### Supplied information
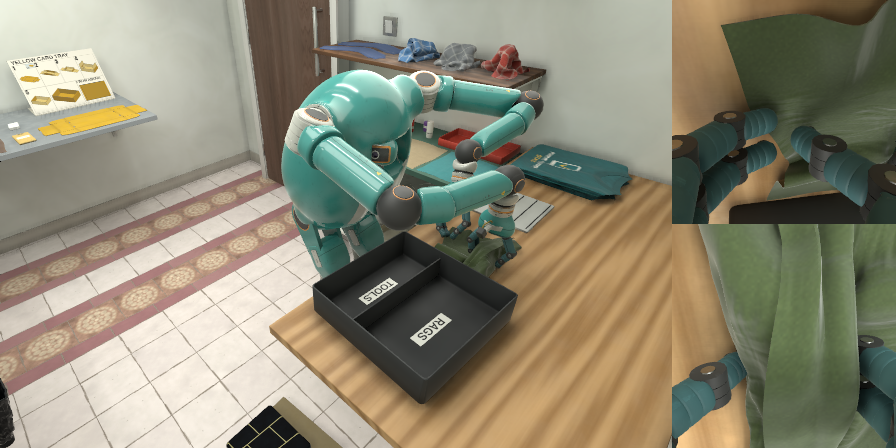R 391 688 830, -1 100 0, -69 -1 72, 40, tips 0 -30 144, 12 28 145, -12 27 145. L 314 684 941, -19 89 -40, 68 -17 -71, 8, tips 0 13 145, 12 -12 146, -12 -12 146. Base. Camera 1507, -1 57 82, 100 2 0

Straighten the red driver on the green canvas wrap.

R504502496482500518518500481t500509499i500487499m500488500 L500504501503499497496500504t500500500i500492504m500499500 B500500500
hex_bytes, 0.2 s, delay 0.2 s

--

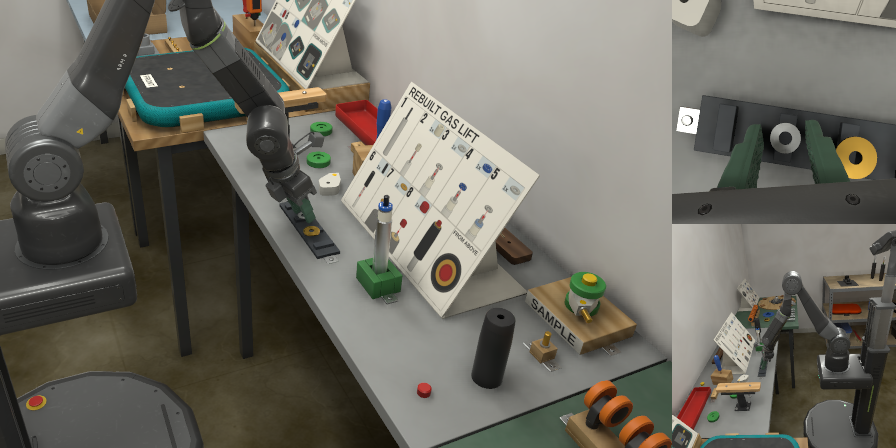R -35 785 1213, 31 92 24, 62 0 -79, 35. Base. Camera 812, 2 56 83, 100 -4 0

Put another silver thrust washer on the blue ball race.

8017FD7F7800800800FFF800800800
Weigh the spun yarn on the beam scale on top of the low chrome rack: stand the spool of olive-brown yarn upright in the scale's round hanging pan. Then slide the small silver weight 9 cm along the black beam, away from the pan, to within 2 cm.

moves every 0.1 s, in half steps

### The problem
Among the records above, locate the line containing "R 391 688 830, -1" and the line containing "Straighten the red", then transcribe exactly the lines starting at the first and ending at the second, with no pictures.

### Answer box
R 391 688 830, -1 100 0, -69 -1 72, 40, tips 0 -30 144, 12 28 145, -12 27 145. L 314 684 941, -19 89 -40, 68 -17 -71, 8, tips 0 13 145, 12 -12 146, -12 -12 146. Base. Camera 1507, -1 57 82, 100 2 0

Straighten the red driver on the green canvas wrap.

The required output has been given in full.